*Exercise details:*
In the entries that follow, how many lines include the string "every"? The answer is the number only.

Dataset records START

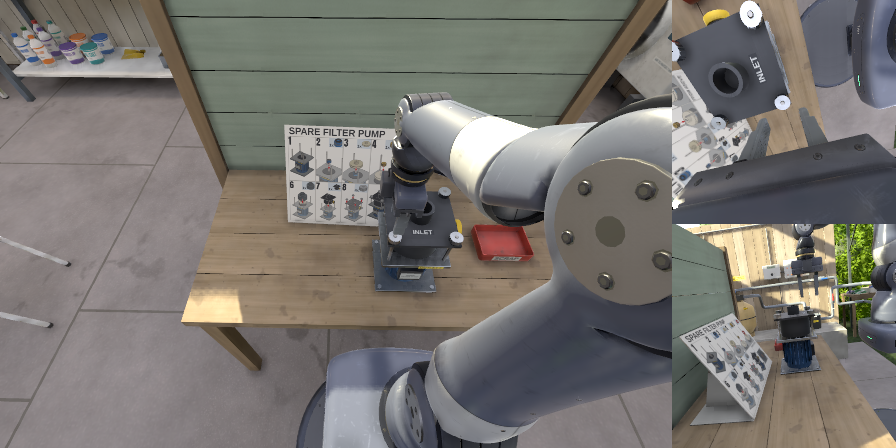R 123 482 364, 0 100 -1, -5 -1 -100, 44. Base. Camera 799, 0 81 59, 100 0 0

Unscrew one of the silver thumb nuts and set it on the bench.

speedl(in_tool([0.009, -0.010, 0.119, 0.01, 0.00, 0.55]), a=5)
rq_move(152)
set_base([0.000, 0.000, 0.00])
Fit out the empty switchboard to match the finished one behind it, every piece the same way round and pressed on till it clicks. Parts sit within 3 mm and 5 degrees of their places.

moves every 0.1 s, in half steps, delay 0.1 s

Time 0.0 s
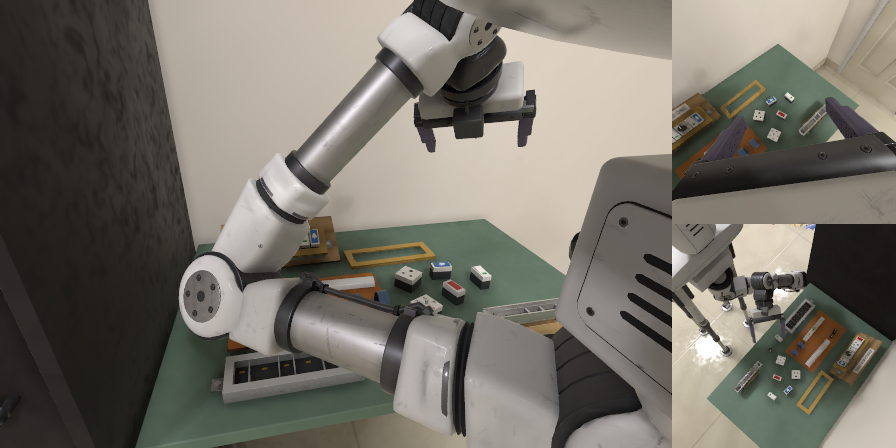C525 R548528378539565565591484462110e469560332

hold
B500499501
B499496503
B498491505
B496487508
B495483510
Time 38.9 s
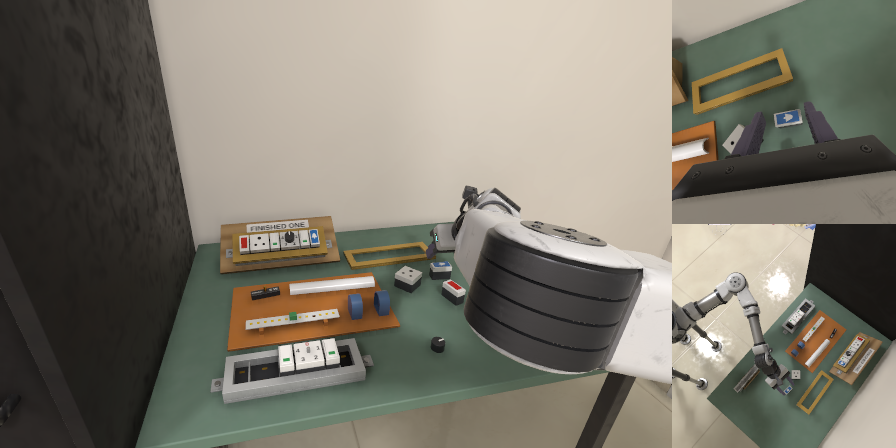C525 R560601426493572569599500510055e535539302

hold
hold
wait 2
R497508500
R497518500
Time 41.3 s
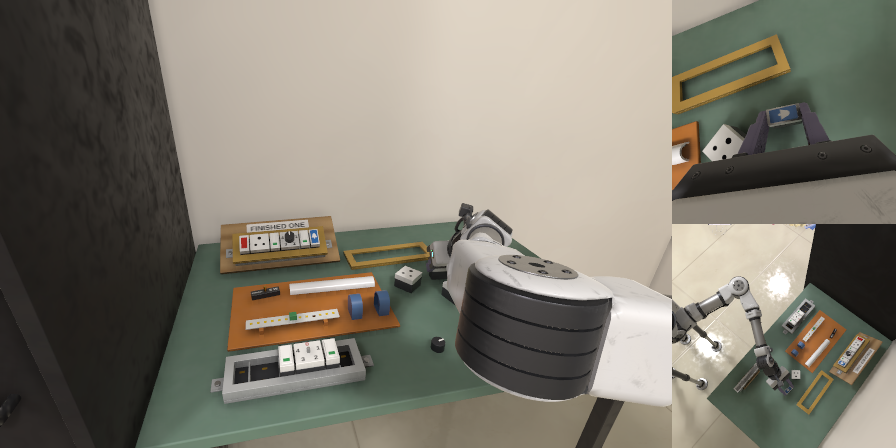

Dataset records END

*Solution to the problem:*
2